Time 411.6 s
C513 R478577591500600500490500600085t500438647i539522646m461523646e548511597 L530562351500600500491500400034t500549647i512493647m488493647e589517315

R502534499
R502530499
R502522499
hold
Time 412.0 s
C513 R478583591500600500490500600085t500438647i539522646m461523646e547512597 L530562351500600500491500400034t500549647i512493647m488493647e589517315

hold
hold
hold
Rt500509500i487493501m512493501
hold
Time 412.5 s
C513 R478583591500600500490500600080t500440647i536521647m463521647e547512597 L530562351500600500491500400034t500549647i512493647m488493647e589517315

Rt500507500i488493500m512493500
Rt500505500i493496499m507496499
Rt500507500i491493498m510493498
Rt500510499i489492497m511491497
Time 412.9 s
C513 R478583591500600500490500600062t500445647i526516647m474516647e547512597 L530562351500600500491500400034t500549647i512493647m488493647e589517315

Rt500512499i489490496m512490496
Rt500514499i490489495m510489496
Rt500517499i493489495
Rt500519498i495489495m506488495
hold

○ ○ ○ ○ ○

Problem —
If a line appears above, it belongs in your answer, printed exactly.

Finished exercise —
Time 411.6 s
C513 R478577591500600500490500600085t500438647i539522646m461523646e548511597 L530562351500600500491500400034t500549647i512493647m488493647e589517315

R502534499
R502530499
R502522499
hold
Time 412.0 s
C513 R478583591500600500490500600085t500438647i539522646m461523646e547512597 L530562351500600500491500400034t500549647i512493647m488493647e589517315

hold
hold
hold
Rt500509500i487493501m512493501
hold
Time 412.5 s
C513 R478583591500600500490500600080t500440647i536521647m463521647e547512597 L530562351500600500491500400034t500549647i512493647m488493647e589517315

Rt500507500i488493500m512493500
Rt500505500i493496499m507496499
Rt500507500i491493498m510493498
Rt500510499i489492497m511491497
Time 412.9 s
C513 R478583591500600500490500600062t500445647i526516647m474516647e547512597 L530562351500600500491500400034t500549647i512493647m488493647e589517315

Rt500512499i489490496m512490496
Rt500514499i490489495m510489496
Rt500517499i493489495
Rt500519498i495489495m506488495
hold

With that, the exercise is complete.